Tomorrow I get up early to board my small hippie bus with 30 other passengers into the south to see some energy projects and begin my on the ground work.

The man to my right has just been scammed into saving a Nigerian princess via email,
Steven

Tuesday, October 4, 2011

Bananana-tananarivo

I've arrived in Madagascar after a 27 hour commute. The capital is dusty and supremely African. I guess I figured it would be more Island-esque like Jamaicans and Indonesians bred together in a volcanic mass surrounded by water. Instead it is dry and crowded, like all African capitals, but has a distinctly poor-European suburb feel to it, like walking in any direction out of Paris. It's hot as a squirrel sandwich, but I have made it to my makeshift hotel room (It's got a TV with Cartoon Network and National Madagascar Channel, the ONLY channels).

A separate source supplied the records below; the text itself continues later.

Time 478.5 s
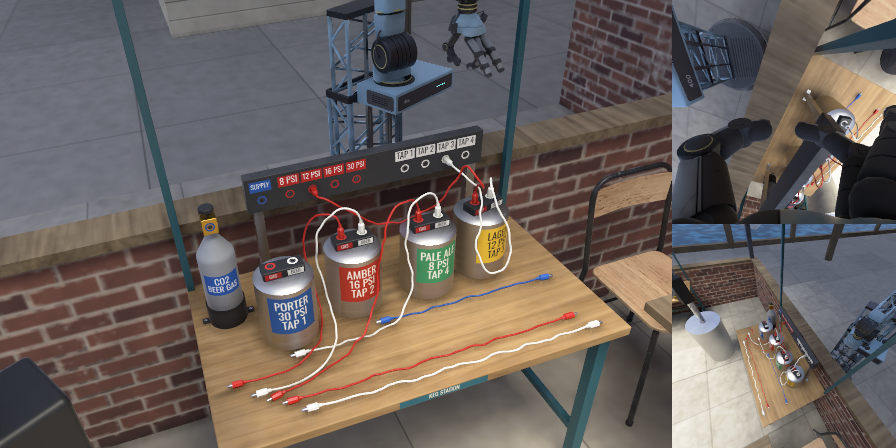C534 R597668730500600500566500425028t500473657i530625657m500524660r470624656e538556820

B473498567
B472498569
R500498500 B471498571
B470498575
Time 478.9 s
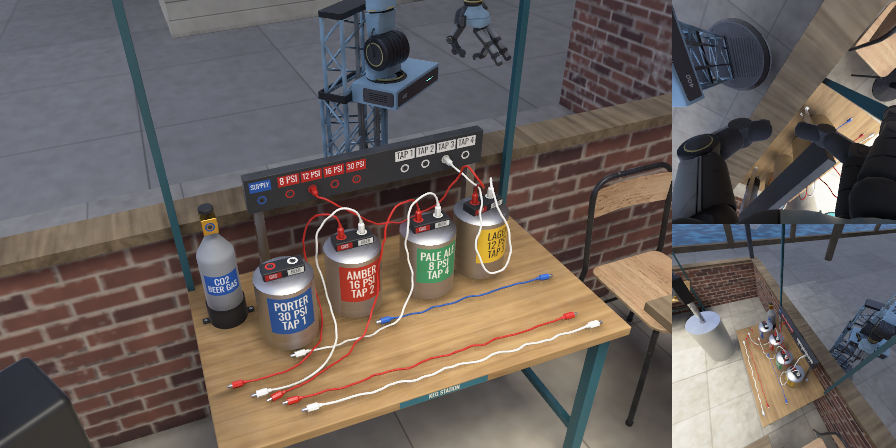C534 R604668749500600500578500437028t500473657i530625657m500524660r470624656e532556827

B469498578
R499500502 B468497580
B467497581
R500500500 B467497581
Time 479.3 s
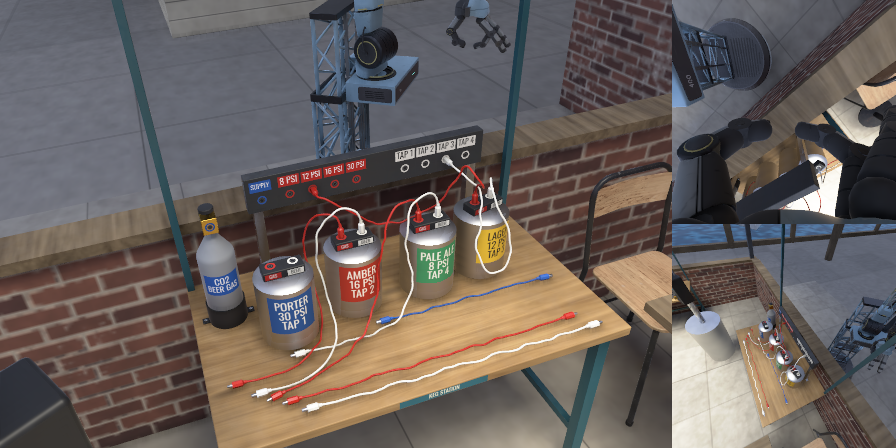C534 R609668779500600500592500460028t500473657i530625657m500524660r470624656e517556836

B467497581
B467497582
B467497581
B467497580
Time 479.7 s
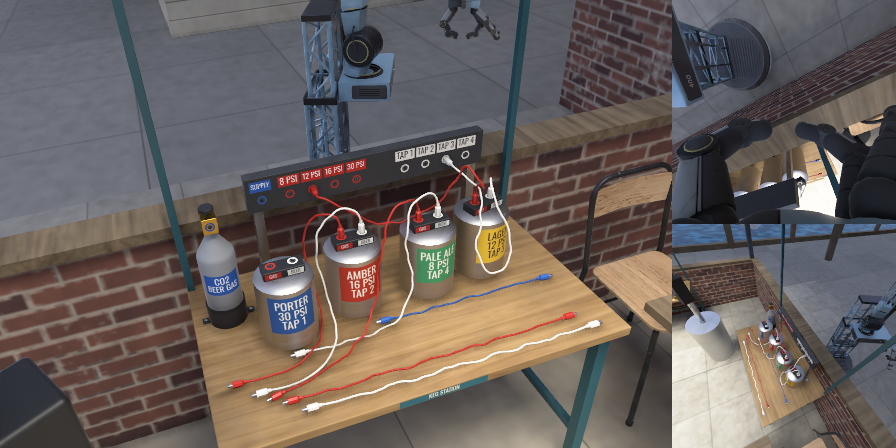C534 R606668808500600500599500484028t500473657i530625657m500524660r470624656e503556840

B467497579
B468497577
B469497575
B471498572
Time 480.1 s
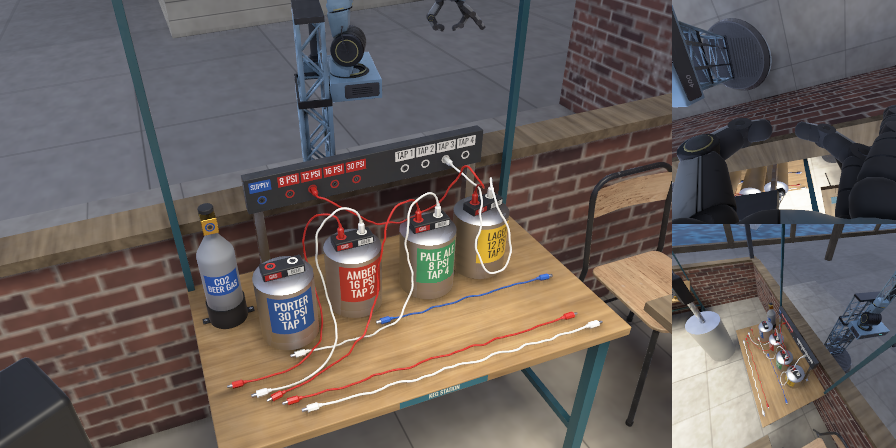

I treated myself to dinner with some weird german girl I met on the plane over, who doesn't speak any French or English, but we are communicating in my basic Portuguese and giggling.

Tomorrow, I begin work heading out to the US Embassy and then on to interview two new mercenary pals who have promised me grand adventures across Madagascar. They are stand outs from the famous Bob Denard's conquest of Islands of Africa (Wikipedia it). Then I head down to the rainforest to question some people who haven't the dimmest sense what a lightbulb is about how they would use electricity every day and truly begin my adventure into the external arteries of darkness.

I have to sign off as my internet that I'm stealing from the four-star hotel down the block has become spotty and I'm passing out. I'll check in as soon as I can,

Yours in Sweatinesss,
Foxy

Sunday, October 2, 2011

Leaving

Hello Again,
After my hiatus from the blogosphere, I have returned afresh to delight you with snippets of my journeys in the African continent. In this particular adventure, I am traveling to Madagascar, Mozambique and Malawi over the next 8 weeks. While I am there, I will be splitting my time between two work projects: mapping renewable energy projects and evaluating small scale energy markets. I will also be continuing my research on private military companies and the movement of precious materials (oil and diamonds) across the African continent.

That being said, I will also be taking time to take in the highlights that each of these three country shave to offer. I'll send it all back to you via photos, anecdotes and hopefully anything else I can get back to you.